Quinsy - also known as peritonsillar abscess

Quinsy is an uncommon condition where an abscess (a collection of pus) develops next to a tonsil due to a bacterial infection. It usually develops just on one side. It may follow a tonsillitis or develop without a preceding tonsillitis. The tonsil on the affected side may be swollen or look normal, but is pushed towards the midline by the abscess next to the tonsil. Quinsy is very painful and can make you feel very unwell. It is treated with antibiotics, but also the pus often needs to be drained with a small operation.

Non-infective causes of a painful or swollen tonsil

These are rare. For example, cancer of the tonsil is rare, but pain can be the first symptom.

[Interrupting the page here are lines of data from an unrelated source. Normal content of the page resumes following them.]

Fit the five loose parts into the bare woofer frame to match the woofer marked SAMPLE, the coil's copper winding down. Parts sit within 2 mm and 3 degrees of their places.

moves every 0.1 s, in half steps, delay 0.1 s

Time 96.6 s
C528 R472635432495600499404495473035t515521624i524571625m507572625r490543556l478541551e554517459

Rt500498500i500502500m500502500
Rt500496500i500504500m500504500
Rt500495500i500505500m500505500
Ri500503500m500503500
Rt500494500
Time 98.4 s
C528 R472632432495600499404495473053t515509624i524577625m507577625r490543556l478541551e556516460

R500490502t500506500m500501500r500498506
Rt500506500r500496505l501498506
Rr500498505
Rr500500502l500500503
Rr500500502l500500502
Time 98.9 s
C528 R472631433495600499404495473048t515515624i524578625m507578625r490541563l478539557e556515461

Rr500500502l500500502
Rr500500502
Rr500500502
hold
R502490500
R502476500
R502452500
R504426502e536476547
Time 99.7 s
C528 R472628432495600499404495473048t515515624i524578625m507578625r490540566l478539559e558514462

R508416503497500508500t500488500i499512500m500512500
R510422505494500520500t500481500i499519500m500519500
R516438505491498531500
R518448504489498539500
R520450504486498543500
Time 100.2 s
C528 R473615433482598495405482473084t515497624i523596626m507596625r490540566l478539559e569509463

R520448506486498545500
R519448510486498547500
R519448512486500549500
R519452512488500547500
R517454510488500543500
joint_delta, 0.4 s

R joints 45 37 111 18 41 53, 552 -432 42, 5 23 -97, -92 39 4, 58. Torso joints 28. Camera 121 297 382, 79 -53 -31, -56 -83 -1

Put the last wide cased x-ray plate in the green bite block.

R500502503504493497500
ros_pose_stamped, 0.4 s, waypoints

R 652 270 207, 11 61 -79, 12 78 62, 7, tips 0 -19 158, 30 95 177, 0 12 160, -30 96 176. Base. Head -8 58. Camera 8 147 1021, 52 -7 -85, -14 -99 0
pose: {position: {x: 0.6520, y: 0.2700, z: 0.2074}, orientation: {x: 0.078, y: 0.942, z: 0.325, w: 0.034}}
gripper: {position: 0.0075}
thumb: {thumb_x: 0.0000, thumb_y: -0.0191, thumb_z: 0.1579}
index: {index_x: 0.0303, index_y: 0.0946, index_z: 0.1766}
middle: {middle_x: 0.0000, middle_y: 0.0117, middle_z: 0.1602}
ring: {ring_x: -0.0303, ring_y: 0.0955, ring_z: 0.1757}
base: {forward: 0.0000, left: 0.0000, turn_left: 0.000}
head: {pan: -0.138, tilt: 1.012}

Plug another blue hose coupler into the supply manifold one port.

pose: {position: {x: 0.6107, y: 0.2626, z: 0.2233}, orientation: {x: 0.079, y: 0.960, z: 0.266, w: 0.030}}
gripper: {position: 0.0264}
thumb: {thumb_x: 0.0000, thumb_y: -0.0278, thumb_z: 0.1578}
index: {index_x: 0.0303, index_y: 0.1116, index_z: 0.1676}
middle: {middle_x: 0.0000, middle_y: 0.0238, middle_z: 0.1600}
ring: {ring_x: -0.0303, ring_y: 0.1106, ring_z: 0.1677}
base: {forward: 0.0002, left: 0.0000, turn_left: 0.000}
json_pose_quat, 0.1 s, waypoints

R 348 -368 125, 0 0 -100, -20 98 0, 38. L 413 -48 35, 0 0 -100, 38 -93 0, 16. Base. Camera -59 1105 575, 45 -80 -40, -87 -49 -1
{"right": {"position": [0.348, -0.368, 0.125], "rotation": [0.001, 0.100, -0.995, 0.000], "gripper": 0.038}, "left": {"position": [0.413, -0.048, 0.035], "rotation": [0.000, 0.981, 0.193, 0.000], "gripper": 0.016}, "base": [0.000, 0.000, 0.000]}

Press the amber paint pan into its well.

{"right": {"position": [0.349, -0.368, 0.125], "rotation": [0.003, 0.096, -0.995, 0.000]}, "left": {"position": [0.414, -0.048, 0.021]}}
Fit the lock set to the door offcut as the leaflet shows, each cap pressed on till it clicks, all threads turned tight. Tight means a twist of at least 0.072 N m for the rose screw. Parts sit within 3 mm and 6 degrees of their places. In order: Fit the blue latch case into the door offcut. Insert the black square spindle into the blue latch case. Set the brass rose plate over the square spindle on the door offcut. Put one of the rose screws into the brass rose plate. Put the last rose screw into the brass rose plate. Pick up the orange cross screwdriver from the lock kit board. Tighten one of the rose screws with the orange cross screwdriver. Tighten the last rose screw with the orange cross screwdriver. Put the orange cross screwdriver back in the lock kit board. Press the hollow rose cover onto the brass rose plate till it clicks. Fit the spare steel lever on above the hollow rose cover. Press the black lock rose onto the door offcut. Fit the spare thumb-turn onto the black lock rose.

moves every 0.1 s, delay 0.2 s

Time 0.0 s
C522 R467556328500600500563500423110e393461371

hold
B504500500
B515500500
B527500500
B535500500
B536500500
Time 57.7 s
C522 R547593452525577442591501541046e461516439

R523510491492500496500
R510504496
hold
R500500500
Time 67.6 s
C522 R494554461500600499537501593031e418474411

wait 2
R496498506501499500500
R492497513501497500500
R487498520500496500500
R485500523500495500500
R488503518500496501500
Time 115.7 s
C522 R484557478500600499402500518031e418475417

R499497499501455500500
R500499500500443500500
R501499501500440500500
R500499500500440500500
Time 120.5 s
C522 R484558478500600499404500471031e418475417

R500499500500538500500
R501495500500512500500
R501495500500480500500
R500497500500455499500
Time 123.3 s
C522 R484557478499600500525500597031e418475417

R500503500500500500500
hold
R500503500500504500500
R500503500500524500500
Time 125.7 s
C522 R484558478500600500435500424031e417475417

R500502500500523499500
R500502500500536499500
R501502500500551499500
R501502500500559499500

The 'take home' message is ... see a doctor if symptoms of a tonsillitis are severe, unusual, or if they do not ease within 3-4 days. In particular, seek urgent medical attention if you develop any difficulty breathing, drooling, a muffled voice, severe pain, difficulty swallowing or become very unwell.

What about having my tonsils taken out?

You may be advised to have your tonsils removed (tonsillectomy) if you have frequent and severe bouts of tonsillitis. This usually means five or more bouts of tonsillitis over a year. Also, when each infection is severe enough to affect normal life (such as needing time off work or school). The adenoids may also be removed at the same time for this reason. Although full-blown bouts of tonsillitis are prevented after tonsillectomy, other throat infections are not prevented. However, there is a good chance that the overall number and severity of throat infections will be reduced. Also, the risk of developing quinsy is reduced. Many people say they generally feel better in themselves after having their tonsils removed if they previously had frequent bouts of tonsillitis.

Tonsillectomy is usually a straightforward minor operation. But note, as with all operations there is a risk. For example, there is a small risk of life-threatening severe bleeding from the throat during and just after the operation.